Still no closure for Cato family after remains positively identified


The family of Drew Cato still wants closure after hearing that remains found in McCormick County on Sunday are in fact those of the father who went missing three weeks ago.

Richmond County investigators announced Wednesday that dental records helped ID Cato, who went missing May 5 after work in Augusta.

Two people, 23-year-olds Blaeke Wolfe and Devin Stringfield were arrested and charged for murder. 

Stringfield faces a second felony for possession of a weapon during the commission of a crime.  

The positive identification is not quite the full closure the family needs according to Andy Cato, Drew’s father.  

“The first phase is to figure out what happened.  The second phase was to bring Drew home.  And now the third phase is to bring justice for Drew,” Cato told NewsChannel 6.

One chapter may be closed for the Cato family, but now they move on to make sure those responsible for killing the father of two pay.

“We don’t know if there are just two or there are five, but we want to make sure that everybody involved gets punished,” he said.

Richmond County investigators confirmed Cato’s identity through dental records after human remains were found in McCormick County.  Investigators there along with SLED assisted.

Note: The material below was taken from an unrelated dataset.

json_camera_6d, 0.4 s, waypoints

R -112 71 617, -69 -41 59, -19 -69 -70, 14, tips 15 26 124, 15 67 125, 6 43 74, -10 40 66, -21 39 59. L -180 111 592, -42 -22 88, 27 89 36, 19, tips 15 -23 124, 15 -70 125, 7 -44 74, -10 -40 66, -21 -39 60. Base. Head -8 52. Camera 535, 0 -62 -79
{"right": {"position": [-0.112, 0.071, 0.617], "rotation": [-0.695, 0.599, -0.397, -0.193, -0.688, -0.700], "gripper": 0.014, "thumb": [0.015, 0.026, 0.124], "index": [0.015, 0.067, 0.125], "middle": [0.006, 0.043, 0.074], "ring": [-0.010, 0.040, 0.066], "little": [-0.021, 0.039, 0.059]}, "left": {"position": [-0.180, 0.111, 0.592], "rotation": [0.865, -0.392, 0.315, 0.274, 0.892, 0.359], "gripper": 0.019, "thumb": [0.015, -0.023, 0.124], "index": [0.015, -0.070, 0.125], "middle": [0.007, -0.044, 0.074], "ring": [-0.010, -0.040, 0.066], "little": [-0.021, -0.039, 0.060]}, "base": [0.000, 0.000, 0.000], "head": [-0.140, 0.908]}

Drew’s sister, Alaina Cato, said she does not have closure either. “I was robbed not just of my brother, my sons were robbed of their uncle that just adored them.”

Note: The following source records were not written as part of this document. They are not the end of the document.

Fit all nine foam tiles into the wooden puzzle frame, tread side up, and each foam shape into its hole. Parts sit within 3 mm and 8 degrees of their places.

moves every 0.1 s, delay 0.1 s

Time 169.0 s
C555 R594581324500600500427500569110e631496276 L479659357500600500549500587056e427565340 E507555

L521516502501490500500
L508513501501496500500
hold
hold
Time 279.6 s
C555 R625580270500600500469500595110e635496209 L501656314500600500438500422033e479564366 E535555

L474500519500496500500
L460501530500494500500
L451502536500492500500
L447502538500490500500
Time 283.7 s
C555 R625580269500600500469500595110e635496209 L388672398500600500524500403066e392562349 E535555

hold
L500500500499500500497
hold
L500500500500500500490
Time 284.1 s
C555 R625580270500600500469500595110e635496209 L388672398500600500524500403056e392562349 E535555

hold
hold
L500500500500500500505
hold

Another person is also remorseful, Anthony Walden, the father of Blaeke Wolfe.  

“Serious condolences to the Cato family.  At the same time I want to thank them for being there to take the grandson Hayden out of that situation,” he told us.

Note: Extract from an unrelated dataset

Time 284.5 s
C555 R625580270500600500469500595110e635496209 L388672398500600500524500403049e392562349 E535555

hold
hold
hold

Walden said he drove from Illinois, where he now resides, to help search for Drew and talk with Wolfe.  And even though he only met him once, he built a home in Illinois for his daughter, Drew and their son.  But he said they decided not to relocate after fights between Drew and Blaeke Wolfe turned to a custody battle. 

“He was doing the right thing if that’s what he was going to do.  Just being a daddy, being a father,” Walden said.

“I believe Blaeke is to blame,” Andy Cato contends.  “I believe everything centers around her.  That’s just my personal opinion.  I don’t have any inside knowledge.  But I believe Blaeke is to blame and maybe she had help from others.”

Drew’s legacy starts with Project Drew, an organization comprised of the same search crew now availing themselves for other missing persons. 

Friend and co-worker Larry Diaz told us that organization entails, “Taking what we formed and what we’ve created looking for him and all the contacts that we’ve made and try to pass that forward.”

Memories of his generosity and stories that tell the same are also included in Drew’s legacy. 

Cato remembered one such story told to him recently.

“I just want to let you know one day I had a flat tire and Drew came and changed my flat tire.  I said that was good because I said he came and borrowed my jack and my tools to change your tires with,” he said of how helpful his son was. 

And a final legacy will be left with his children and extended children he touched through coaching baseball.

His sister shared, “What he would want is for me to remember the good times.  Laugh and joke and smile and do like he always said. Do what my papa would do.  Take care of mama.  Take care of the babies.  Make sure that they don’t want for anything.”

The community can attend a memorial service for Drew Cato this weekend.  It takes place Saturday at 3:00 p.m. at First Christian Church of Augusta.  That’s located at 629 Greene Street in downtown Augusta.  It will be open to the public.